Part of what makes the debate so complicated is Threads’ seemingly very real threat to Twitter.

If Threads puts pressure on Twitter to improve its service, that is a form of competition between apps, said Geoffrey Manne, founder of the Portland, Oregon-based International Center for Law and Economics.

But, he added, if it leads to a concentration of power in the social media industry more broadly, it could mean a reduction in competition overall. It all depends on how you define the market.

“I’m inclined to say it does both simultaneously, and the ultimate consequences aren’t so clear,” Manne said.

Rather than viewing it through the lens of a social media market, one helpful way to look at the issue is from the perspective of the advertising market, he said.
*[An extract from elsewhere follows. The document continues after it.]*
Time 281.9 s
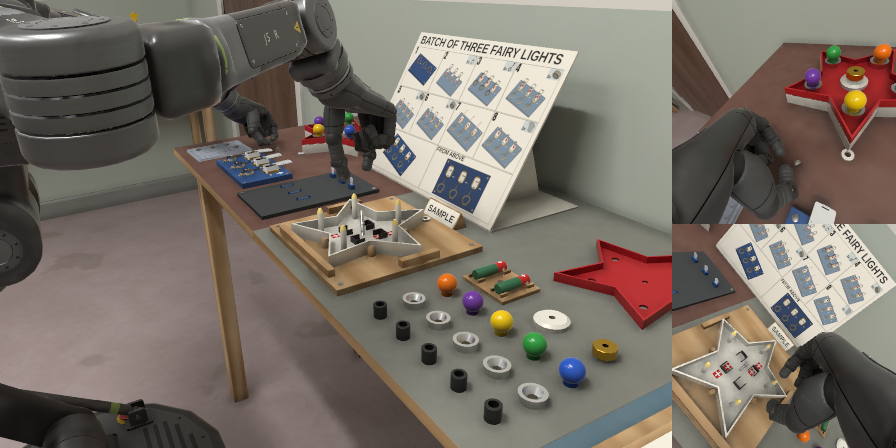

It’s possible that once Threads introduces advertising — which Zuckerberg has said won’t happen until the app has increased to significant scale — Threads simply reinforces Meta’s advertising market power, Manne said. That could lead to further antitrust scrutiny for Meta even if the question about competition in social media is ambiguous.

Jeff Blattner, a former DOJ antitrust official, said it can only benefit consumers to have Threads as a rival to Twitter.

“Two platforms run by maniac billionaires are better than one,” he wrote on Threads — though if Threads is so successful as to effectively knock out Twitter altogether, then in some ways the original question about Meta’s dominance will still stand.

Threads has one thing going for it that may nip any competition concerns in the bud: A commitment to integrate with the same open protocols used by other distributed social media alternatives, such as Mastodon.

That would give users the option to migrate their accounts, along with all their follower data intact, to a rival like Mastodon that isn’t controlled by Meta.

While that interoperability isn’t available yet, Mosseri has repeatedly highlighted it as a priority on his to-do list.

When and if it happens, that could be a significant step. What may appear now as an audience grab by Meta could someday wind up being how millions of people were onboarded to a massive, decentralized social networking infrastructure that is not controlled by any single company, individual or organization.

“This is why we think interoperability requirements are so important,” said Charlotte Slaiman, a competition expert at the Washington-based consumer group Public Knowledge. If users could port their entire social graph from one rival to another whenever they wanted, she said, “we could have more fair competition based on the quality of the product, not just incumbency advantage.”